Today we laugh about Lucy and Ricky’s twin beds. (Like TV audiences in the 50s didn’t know how little Ricky really came to be?) But are those stupid ads for Viagra or Cialis or whatever the f**k (pun intended) the male enhancer is any less ridiculous? Seventy years ago the morality police (or someone) wanted society to believe husbands and wives didn’t sleep in the same bed. Today it’s the notion that if a man and woman over 50 do “it,” it’s by sitting in respective claw-footed bathtubs and holding hands over the rim? I don’t think so. In fact, I know so.
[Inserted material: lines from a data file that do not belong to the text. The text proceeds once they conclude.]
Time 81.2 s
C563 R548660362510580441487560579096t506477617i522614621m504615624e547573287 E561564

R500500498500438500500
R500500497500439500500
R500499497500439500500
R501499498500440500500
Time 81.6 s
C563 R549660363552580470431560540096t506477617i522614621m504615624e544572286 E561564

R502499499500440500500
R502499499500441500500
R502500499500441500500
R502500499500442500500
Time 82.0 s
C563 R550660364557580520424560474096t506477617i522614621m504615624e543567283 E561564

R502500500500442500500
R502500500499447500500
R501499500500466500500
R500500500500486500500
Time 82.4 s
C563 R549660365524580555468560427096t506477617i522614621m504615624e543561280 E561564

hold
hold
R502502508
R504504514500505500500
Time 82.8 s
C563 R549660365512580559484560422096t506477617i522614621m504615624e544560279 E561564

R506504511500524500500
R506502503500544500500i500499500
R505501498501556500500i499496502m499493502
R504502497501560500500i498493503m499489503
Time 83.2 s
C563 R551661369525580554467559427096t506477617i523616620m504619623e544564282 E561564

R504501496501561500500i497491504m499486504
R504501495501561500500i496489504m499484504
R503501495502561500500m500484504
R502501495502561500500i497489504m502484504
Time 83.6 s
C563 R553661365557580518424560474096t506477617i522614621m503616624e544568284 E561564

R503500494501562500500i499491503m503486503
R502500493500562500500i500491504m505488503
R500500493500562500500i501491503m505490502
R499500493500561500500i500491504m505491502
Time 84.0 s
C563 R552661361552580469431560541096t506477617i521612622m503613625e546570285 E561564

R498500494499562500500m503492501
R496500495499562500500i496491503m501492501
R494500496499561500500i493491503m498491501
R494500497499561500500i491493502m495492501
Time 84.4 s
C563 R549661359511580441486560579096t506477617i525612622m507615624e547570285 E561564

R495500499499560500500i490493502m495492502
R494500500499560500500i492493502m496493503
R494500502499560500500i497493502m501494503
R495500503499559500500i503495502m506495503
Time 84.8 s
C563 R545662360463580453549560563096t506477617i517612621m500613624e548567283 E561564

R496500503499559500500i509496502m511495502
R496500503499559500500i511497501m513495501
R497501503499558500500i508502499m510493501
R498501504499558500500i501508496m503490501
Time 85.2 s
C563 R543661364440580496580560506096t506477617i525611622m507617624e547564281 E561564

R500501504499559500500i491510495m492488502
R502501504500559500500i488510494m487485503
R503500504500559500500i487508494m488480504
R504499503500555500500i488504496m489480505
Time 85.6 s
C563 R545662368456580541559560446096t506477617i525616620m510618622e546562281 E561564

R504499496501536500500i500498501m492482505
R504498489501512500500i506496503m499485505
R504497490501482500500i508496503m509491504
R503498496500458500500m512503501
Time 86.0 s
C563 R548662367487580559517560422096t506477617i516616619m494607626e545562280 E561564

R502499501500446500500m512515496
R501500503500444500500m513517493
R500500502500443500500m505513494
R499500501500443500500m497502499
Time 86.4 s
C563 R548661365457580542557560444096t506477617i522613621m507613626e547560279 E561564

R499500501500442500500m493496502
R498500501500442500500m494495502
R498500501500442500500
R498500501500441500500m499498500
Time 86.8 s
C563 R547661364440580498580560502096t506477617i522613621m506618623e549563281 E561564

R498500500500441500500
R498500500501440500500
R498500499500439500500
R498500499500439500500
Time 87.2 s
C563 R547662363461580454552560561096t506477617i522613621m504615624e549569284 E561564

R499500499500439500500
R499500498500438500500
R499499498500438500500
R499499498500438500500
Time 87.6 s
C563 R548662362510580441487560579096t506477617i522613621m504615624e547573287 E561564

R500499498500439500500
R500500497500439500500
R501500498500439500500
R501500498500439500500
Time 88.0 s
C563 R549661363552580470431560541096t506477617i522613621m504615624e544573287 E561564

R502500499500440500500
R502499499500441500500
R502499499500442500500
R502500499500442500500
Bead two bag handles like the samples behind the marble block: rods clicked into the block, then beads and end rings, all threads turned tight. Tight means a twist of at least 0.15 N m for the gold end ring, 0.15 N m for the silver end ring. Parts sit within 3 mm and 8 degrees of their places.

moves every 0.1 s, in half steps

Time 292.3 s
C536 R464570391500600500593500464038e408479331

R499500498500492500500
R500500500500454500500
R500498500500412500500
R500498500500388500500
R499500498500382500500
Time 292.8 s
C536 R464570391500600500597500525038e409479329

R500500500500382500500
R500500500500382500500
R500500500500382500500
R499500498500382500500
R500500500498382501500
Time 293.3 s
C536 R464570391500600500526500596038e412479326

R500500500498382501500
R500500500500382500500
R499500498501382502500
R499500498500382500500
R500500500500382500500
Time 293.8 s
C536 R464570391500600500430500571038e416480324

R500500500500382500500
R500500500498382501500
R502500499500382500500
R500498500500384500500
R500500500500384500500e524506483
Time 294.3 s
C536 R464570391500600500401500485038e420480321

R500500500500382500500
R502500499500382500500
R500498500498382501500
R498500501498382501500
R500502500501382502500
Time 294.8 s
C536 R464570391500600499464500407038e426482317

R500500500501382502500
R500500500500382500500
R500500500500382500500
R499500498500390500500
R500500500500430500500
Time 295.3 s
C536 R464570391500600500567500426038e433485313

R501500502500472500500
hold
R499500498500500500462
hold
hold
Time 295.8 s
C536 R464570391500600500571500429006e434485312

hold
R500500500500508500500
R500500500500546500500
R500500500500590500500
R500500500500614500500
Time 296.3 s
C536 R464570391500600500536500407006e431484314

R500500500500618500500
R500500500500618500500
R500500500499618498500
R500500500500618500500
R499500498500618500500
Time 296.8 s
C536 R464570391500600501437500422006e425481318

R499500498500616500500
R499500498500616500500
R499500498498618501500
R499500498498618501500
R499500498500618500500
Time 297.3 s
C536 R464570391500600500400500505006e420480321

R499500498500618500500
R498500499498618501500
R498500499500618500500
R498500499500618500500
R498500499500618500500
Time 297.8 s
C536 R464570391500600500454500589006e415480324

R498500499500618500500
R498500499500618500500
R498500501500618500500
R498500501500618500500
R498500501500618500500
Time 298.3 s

The first generation of women to control their sex lives is alive and kicking and still controlling. Unfortunately, I can’t now find that woman’s email. I hope she sees this and gets in contact. I will absolutely run her article and supply her link. In the meantime, in a step on the road to open discourse about sex after 60, including toys and lubes, here’s a couple recommendations. The best personal lubricant I’ve ever used was recommended by my doctor during a marital dry spell. Dewdrops, P. O. Box 6350 Scottsdale AZ 85261 www.fillingfantasies.com  And if “back massagers” aren’t your thing, Riteaid has a little fit-on-the-finger number they call a “personal massager.”

And contrary to the ads, a claw-footed bathtub is not required.